Vladimir_Nesov comments on [missing post]

Vladimir_Nesov 29 Jan 2021 8:24 UTC
20 points
This is not the halting problem. The halting problem is about existence of an algorithm that predicts all algorithms. Here, we are mostly interested in predicting Agent and Predictor.

However, the standard argument about the halting problem can be applied to this case, giving interesting constructions. Agent can decide to diagonalize Predictor, to simulate it and then say the opposite, making it impossible for Predictor to predict it. Similarly, Agent can decide to diagonalize itself (which is called having a chicken rule), by committing to do the opposite of whatever it predicts itself to do, if that ever happens. This makes it impossible for Agent to predict what it’s going to do. (The details of correctly implementing the chicken rule are harder to formalize in the absence of oracles.)

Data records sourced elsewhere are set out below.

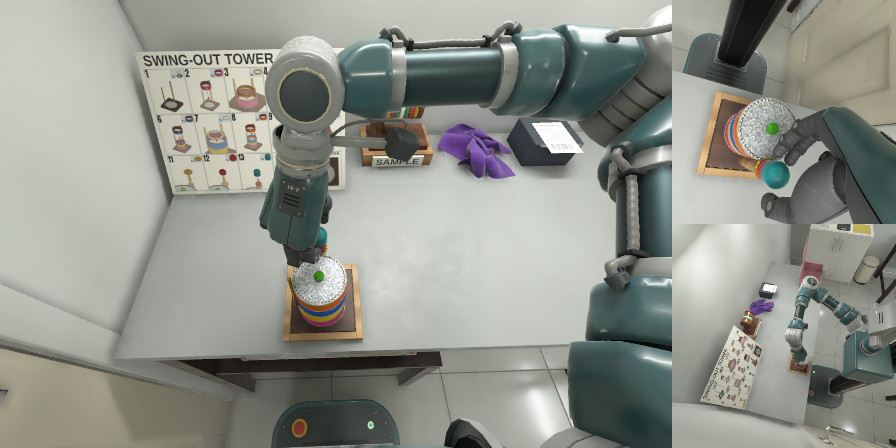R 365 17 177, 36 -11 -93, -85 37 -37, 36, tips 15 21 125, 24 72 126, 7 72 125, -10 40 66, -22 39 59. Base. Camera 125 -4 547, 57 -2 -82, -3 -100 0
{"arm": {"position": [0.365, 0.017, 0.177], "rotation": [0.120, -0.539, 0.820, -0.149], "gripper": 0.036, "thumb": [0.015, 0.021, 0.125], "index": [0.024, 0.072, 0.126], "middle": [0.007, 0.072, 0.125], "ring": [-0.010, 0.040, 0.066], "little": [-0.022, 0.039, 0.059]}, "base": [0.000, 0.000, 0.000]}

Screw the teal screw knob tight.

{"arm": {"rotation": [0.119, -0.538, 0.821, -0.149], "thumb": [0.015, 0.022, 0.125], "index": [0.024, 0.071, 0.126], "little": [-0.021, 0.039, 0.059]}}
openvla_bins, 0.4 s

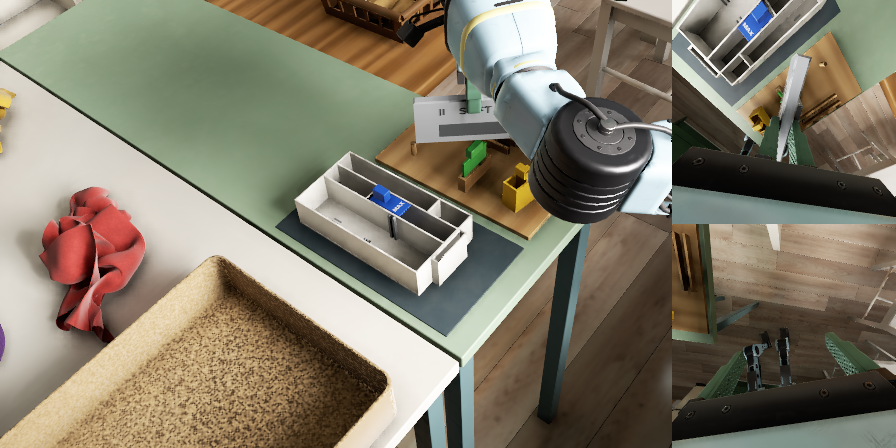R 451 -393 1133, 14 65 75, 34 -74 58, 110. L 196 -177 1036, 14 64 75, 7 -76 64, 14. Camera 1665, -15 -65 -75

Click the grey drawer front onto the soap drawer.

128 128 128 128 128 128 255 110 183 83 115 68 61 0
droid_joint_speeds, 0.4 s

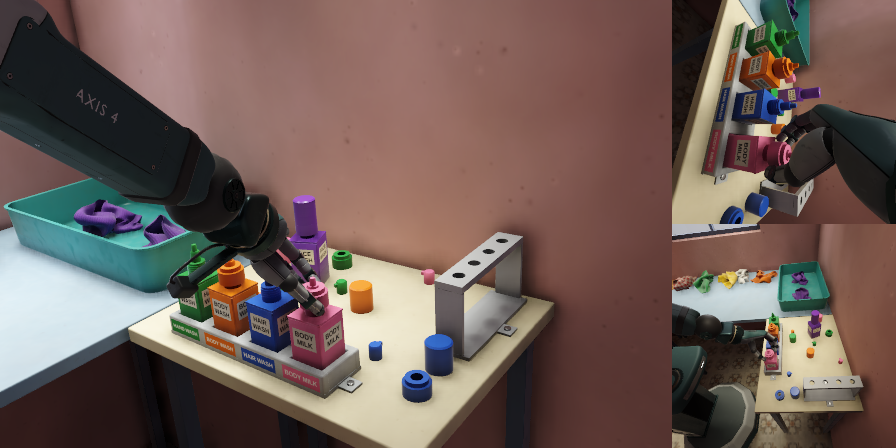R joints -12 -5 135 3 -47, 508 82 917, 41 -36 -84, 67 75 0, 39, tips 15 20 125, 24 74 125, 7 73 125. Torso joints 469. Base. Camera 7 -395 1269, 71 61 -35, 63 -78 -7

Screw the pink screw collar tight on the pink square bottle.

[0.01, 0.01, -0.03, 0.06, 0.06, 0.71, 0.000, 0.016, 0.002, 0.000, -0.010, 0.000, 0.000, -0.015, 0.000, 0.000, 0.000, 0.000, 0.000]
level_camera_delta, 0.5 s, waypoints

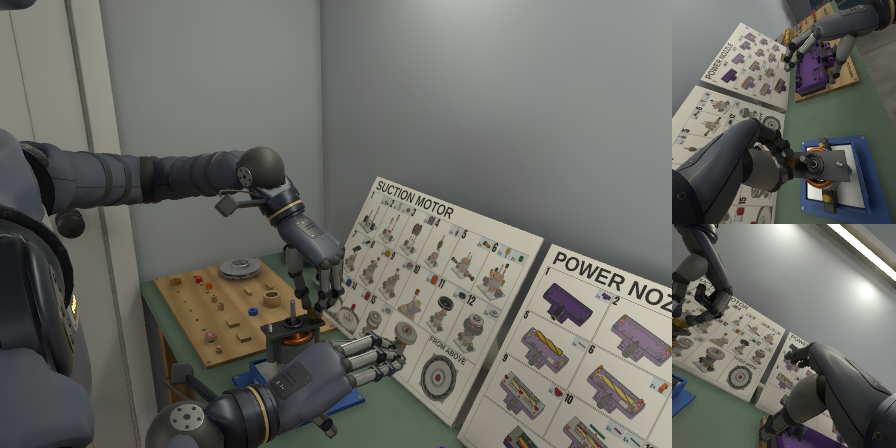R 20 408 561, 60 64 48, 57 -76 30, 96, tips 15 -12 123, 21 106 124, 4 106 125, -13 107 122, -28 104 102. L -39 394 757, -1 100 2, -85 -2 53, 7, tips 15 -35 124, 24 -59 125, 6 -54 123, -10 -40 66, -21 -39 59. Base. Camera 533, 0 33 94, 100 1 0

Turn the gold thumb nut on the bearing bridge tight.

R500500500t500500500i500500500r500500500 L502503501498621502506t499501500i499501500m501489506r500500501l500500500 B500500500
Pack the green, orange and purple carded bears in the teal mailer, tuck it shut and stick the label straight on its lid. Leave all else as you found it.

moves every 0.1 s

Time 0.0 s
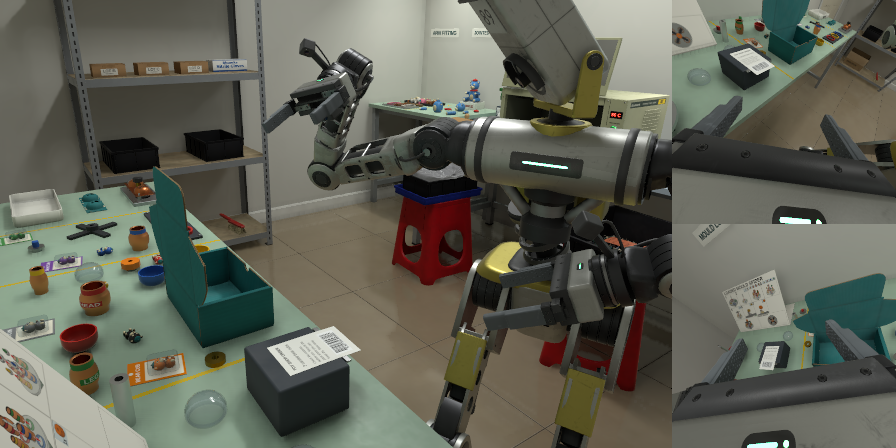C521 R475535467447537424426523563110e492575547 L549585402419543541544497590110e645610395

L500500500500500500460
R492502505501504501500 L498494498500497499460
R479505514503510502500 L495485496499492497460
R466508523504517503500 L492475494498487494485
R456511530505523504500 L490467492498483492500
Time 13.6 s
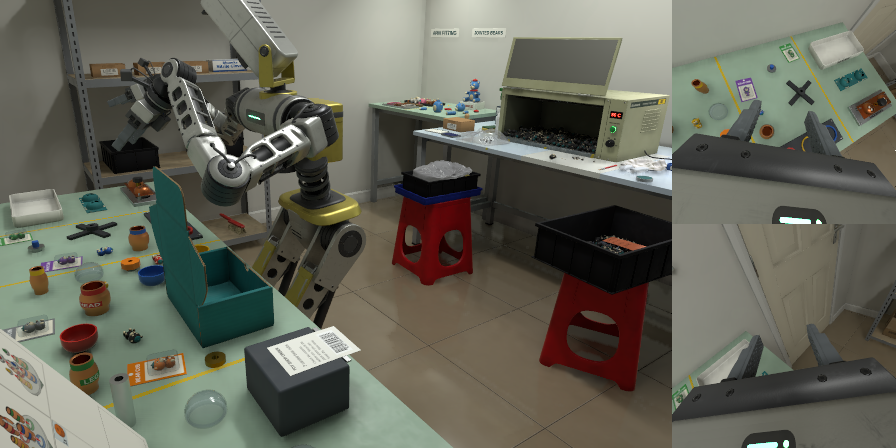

It might seem that some questions similar to the halting problem are “unfair”: if Predictor sees that Agent is diagonalizing it, it understands Agent’s behavior fully, yet it can’t express its understanding, as it must state a particular action Agent is going to perform, which is impossible. What if instead Predictor states a dependence of Agent’s action on Predictor’s prediction? But then Agent might be able to diagonalize that as well. One solution is for Predictor to avoid saying or thinking its prediction in a way legible to Agent, and standard Newcomb’s problem tries to do exactly that by keeping boxes opaque and Predictor’s algorithm unknown.

When Predictor is not an oracle and its algorithm is known to Agent, we might simply require that it fills the big box with money only if it succeeds in predicting that Agent one-boxes. In that case, Agent has an incentive to be predictable. If a decision theory prescribes behavior that makes it impossible for a particular Predictor to predict one-boxing, then Agent following that decision theory goes home without the money. One example is the Agent Simulates Predictor (ASP) problem, where Predictor performs only a bounded computation, and Agent can fully simulate Predictor’s reasoning, which tempts it into two-boxing if Predictor is seen to predict one-boxing. Another example is Transparent Newcomb’s problem, where Agent is allowed to observe Predictor’s prediction directly (by seeing the contents of the boxes before making a decision).